Powerchip Semiconductor Manufacturing Corp (力積電) yesterday said it expects its factory utilization rate to drop by as much as 10 percent this quarter, but is working on reallocating idled capacity to manufacturing power management chips to mitigate an industry slump.
Inventory correction at customers has dealt a heavy blow to three of the chipmaker’s product lines — display driver ICs, specialty DRAM and CMOS image sensors — which made up about 40 percent of its revenue last quarter, the company said.
Some customers have not honored long-term supply agreements to ease mounting inventory pressure, Powerchip said.

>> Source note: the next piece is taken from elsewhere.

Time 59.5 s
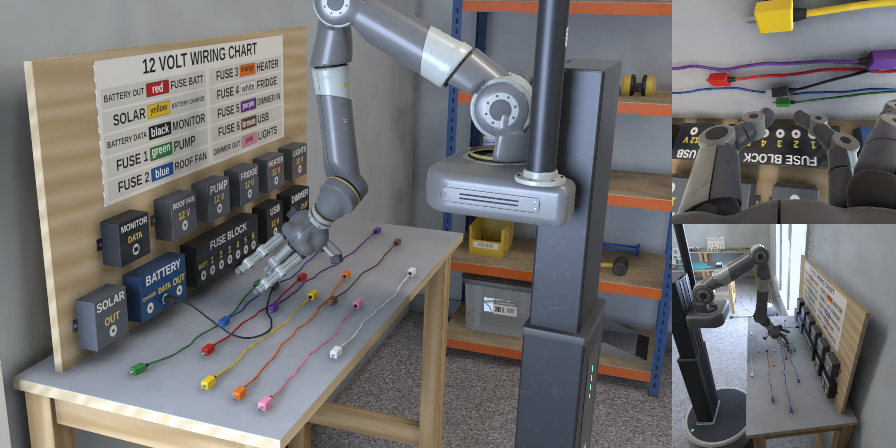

Photo: Grace Hung, Taipei Times
Gross margin this quarter is expected to drop to between 40 and 45 percent — which the company considers a “normal average” — from 51 percent last quarter, Powerchip said, attributing it to product mix adjustments.
“We are under heavy pressure to manage [production] of driver IC’s, CMOS image sensors and specialty DRAM chips,” Powerchip president Brian Shieh (謝再居) told an online investors’ conference.
The weakness could lead to a more than 20 percent correction in orders for those chips during the July-September period, with the driver IC business bearing the brunt, Shieh said.
About 70 percent of the chipmaker’s products are covered by long-term supply agreements with customers, with fixed prices, he said.
“Business is slowing in the third and fourth quarters. It is still unclear whether customers’ inventory corrections would persist into the first quarter of next year, or even the second quarter,” he said.
Looking at the brighter side, Shieh said demand for power management ICs for vehicles, chips used in industrial devices and radio-frequency identification (RFID) chips for logistics management systems is still on the increase.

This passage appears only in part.